Social media sites used by Daesh in recent months have included numerous accounts of the buying and selling of sex slaves, as well as the promulgation of formal rules for dealing with them.

But until the May 20 incident, there were no known instances of Daesh fighters posting photographs of women captives being offered for sale. The photos of the two unidentified women appeared only briefly before being deleted by Facebook, but the images were captured by the Middle East Media Research Institute, a Washington non-profit group that monitors Daesh-affiliated social media accounts.

“We have seen a great deal of brutality, but the content that Daesh has been disseminating over the past two years has surpassed it all for sheer evil,” said Steven Stalinsky, the institute’s executive director. “Sales of slave girls on social media is just one more example of this.”

Almani, the apparent owner of the Facebook account, is thought to be a German national fighting for Daesh in Syria, according to Stalinsky. He has previously posted to social media accounts under that name, in the slangy, poorly rendered English used by many European fighters who can’t speak Arabic. Early postings suggest that Almani is intimately familiar with Daesh’s activities around Raqqa, the group’s de facto capital in Syria. He also regularly uses his accounts to solicit donations for the terrorist group.

In displaying the images of the women, Almani advised his Facebook friends to “get married” and “come to dawlah,” or Daesh’s

territory in Iraq and Syria.

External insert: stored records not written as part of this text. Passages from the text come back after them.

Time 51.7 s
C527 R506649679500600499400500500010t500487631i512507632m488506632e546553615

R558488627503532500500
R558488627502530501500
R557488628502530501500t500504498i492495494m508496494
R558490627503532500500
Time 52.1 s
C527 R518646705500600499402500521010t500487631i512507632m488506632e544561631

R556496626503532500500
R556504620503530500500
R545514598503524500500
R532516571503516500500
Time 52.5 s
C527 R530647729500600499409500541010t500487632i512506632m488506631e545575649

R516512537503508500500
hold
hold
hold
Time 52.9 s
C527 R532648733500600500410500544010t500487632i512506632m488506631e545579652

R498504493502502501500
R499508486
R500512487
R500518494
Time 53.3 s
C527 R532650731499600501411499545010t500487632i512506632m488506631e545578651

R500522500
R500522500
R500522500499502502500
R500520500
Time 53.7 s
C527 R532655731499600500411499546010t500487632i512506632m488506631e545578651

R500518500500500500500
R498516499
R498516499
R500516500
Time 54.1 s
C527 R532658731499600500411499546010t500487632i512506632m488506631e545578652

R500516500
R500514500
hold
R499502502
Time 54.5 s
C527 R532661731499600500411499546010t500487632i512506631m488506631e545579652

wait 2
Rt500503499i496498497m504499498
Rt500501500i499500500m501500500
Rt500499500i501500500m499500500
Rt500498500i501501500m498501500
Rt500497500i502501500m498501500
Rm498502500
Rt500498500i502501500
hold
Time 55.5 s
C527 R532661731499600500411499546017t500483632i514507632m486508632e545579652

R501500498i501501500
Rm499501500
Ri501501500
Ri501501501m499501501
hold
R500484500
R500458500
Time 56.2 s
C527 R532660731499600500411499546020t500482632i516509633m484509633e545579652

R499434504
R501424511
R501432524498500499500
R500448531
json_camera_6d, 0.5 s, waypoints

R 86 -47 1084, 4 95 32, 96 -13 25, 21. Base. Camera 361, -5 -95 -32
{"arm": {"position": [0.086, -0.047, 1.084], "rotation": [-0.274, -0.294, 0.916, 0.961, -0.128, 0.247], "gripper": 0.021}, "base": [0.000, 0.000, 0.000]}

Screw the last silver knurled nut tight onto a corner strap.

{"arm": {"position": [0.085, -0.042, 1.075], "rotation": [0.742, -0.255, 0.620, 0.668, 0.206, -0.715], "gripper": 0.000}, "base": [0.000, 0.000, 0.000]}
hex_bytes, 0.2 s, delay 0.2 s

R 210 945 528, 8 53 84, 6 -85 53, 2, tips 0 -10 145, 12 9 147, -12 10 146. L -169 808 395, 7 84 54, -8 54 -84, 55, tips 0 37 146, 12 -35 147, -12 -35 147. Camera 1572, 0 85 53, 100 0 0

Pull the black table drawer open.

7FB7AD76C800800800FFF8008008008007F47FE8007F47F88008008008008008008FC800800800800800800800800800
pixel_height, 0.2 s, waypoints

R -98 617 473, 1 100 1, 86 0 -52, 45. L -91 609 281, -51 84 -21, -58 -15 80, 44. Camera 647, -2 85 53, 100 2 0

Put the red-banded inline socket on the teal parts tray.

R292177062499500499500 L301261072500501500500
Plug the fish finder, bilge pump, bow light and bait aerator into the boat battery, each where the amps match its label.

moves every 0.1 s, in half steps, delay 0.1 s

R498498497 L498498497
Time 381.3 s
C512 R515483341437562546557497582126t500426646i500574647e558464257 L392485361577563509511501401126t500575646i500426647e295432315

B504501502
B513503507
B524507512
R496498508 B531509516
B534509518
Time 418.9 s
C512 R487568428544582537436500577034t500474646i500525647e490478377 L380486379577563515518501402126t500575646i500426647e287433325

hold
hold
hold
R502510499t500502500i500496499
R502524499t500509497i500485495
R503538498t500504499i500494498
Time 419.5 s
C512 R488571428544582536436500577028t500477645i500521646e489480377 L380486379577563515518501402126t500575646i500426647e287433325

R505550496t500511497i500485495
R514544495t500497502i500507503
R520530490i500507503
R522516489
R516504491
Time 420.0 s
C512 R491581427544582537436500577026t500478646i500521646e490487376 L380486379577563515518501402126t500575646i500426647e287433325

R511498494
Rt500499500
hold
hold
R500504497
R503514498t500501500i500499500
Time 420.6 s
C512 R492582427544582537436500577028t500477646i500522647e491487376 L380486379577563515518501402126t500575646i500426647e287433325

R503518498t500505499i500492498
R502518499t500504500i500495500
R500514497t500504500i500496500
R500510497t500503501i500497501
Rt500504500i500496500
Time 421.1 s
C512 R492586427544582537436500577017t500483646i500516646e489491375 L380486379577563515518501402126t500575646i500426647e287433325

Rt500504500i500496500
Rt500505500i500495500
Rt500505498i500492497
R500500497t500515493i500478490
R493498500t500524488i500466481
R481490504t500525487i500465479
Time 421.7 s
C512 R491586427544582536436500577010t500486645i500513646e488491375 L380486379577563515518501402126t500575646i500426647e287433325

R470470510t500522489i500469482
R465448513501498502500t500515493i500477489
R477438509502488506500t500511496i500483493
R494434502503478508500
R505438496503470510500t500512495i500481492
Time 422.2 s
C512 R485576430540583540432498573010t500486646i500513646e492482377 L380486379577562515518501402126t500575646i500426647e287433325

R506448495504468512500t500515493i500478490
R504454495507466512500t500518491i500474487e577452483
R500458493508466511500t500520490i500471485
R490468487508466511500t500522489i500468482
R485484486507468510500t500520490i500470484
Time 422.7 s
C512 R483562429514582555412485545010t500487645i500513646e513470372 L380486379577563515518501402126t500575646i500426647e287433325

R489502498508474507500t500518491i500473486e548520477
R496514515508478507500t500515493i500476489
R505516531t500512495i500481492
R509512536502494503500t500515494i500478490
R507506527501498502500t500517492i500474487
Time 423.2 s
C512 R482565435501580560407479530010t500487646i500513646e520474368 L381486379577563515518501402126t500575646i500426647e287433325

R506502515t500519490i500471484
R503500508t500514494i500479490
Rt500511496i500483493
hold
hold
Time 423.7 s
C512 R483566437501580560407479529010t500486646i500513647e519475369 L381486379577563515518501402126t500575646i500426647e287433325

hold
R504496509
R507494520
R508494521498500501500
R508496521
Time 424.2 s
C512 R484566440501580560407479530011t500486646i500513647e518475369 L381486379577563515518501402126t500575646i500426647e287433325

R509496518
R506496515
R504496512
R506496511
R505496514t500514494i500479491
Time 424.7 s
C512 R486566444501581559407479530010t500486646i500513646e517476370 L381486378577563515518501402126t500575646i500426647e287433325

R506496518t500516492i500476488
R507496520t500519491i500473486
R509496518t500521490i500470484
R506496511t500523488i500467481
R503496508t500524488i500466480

Then he engaged with different commenters in an extensive discussion about whether the $8,000 asking price was a good value. Some who replied to the postings mocked the women’s looks, while others scolded Almani for posting photos of women who weren’t wearing the veil.

“What makes her worth that price? Does she have an exceptional skill?” one of his correspondents asks about the woman in the second photo.

“Nope,” he replies. “Supply and demand makes her that price.”

Daesh leaders have historically used US-based social media such as Facebook and Twitter to attract recruits and spread propaganda, but in the past year American companies have sought to block Daesh accounts and postings whenever they are discovered.

Facebook in particular has garnered high marks from watchdog groups for reacting quickly to terrorists’ efforts to use its pages. But at the same time, the militants also have become more agile, leaping quickly from one social media platform to another and opening new accounts as soon as older ones are shut down.

The Facebook incident comes amid complaints from human rights groups about waning public interest in the plight of women held as prisoners by Daesh. The organisation, Human Rights Watch, citing estimates by Kurdish officials in Iraq and Syria, says the terrorist group holds about 1,800 women and girls, just from the capture of Yazidi towns in the region. After initial denials, Daesh last year issued statements acknowledging the use of sex slaves.

A report last month by Human Rights Watch recounted the ordeals suffered by three dozen Iraqi and Syrian women who escaped from Daesh-held towns in recent months. Among the women were former Yazidi sex slaves who described abuses that included multiple rapes by different men as they were sold and traded.

The problems faced by such women appear to be growing worse as military and economic pressure against Daesh increases, the report said.

“The longer they are held by Daesh, the more horrific life becomes for Yazidi women, bought and sold, brutally raped, their children torn from them,” said Skye Wheeler, women’s rights emergencies researcher at Human Rights Watch.